Danielle McGovern (31) and her extended family were returning to Dublin following a weekend in Birmingham. Ms McGovern has an electric wheelchair with a dry-cell battery and her husband has a manual wheelchair. The couple have a two-year-old son. Having filled out in advance the necessary forms requesting mobility assistance, they checked in for their Ryanair flight. Their wheelchairs are normally not put in the hold until the last minute.
Ms McGovern told the Liveline programme on RTÉ Radio 1 that she and her family had experienced no difficulties when travelling over to Birmingham with Ryanair. However, she said that, after boarding the return flight, they were approached by airport assistance staff who told them the pilot "had a problem with the wheelchair and might not allow it to fly".
The staff asked Ms McGovern whether she knew the voltage of her chair, something she says she has never been asked before. “Usually the question is if it’s a dry cell or wet cell,” she said. “You cannot travel with a wet cell battery because it’s dangerous. But a dry cell battery, once it’s switched off, is perfectly safe to travel with.”
Two options
Staff then told her the pilot would not allow the wheelchair on board.

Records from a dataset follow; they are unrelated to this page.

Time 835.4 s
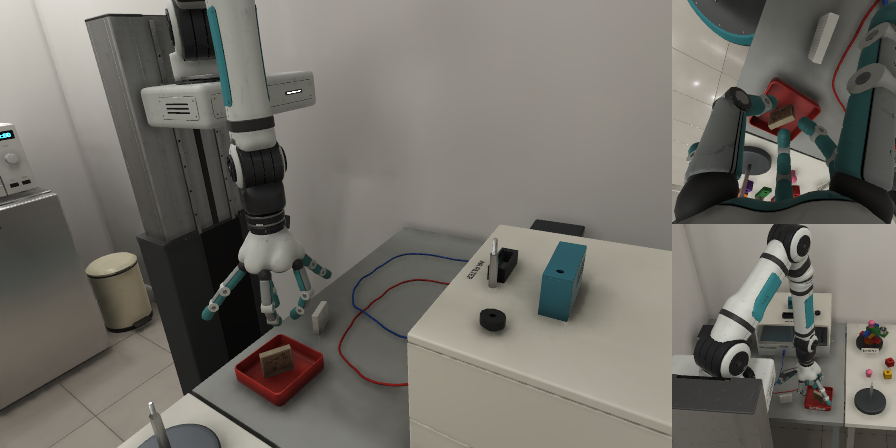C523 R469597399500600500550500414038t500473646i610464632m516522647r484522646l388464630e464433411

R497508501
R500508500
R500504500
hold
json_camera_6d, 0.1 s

She was given two options – leave the chair behind or disembark – and felt she had no option but to get off the plane.
She was then told by ground staff that she and her wheelchair would be put on the next flight and was immediately checked in for the following flight to Dublin, also operated by Ryanair. She said she received no answer when she attempted to ask why she was permitted to travel on this flight but not the previous one.
“I was distraught, my family were distraught, the passengers on the plane were outraged,” Ms McGovern said, adding that no cabin or flight crew had approached her while she was on the first plane. “When I got back into the airport, nobody from Ryanair approached me at all to apologise or explain the situation and I haven’t heard anything from Ryanair since,” she told Liveline.

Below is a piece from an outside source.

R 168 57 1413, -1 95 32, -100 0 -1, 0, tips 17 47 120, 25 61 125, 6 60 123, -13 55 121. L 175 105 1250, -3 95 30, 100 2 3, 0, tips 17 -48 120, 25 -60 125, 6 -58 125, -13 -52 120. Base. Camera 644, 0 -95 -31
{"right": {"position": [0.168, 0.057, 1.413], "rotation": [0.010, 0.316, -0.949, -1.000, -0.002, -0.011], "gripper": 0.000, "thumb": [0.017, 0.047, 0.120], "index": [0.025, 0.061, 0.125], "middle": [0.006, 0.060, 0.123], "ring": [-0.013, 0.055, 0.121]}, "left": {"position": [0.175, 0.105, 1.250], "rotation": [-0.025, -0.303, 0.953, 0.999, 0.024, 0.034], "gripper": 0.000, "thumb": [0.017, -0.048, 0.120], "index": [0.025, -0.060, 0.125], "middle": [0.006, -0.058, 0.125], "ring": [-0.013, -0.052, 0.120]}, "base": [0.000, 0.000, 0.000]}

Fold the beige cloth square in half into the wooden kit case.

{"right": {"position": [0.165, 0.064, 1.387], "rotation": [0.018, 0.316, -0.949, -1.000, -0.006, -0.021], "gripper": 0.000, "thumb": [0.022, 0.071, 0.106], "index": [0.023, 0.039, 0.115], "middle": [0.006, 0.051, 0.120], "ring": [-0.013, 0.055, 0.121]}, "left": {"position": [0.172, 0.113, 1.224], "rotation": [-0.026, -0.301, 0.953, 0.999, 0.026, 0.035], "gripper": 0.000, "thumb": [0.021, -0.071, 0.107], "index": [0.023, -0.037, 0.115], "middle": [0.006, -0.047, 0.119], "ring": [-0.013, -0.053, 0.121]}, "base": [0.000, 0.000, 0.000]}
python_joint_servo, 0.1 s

Responding to Ms McGovern’s complaint, a spokesperson for Ryanair said that “a customer on this flight from Birmingham to Dublin was asked to provide information relating to her wheelchair battery, in line with standard safety regulations, but was unable to do so in time for the flight departure. They were provided with refreshment vouchers and transferred free of charge on to the next available flight to Dublin (which departed two hours later). While we regret any inconvenience caused, the safety of our customers, people and aircraft is our number one priority.”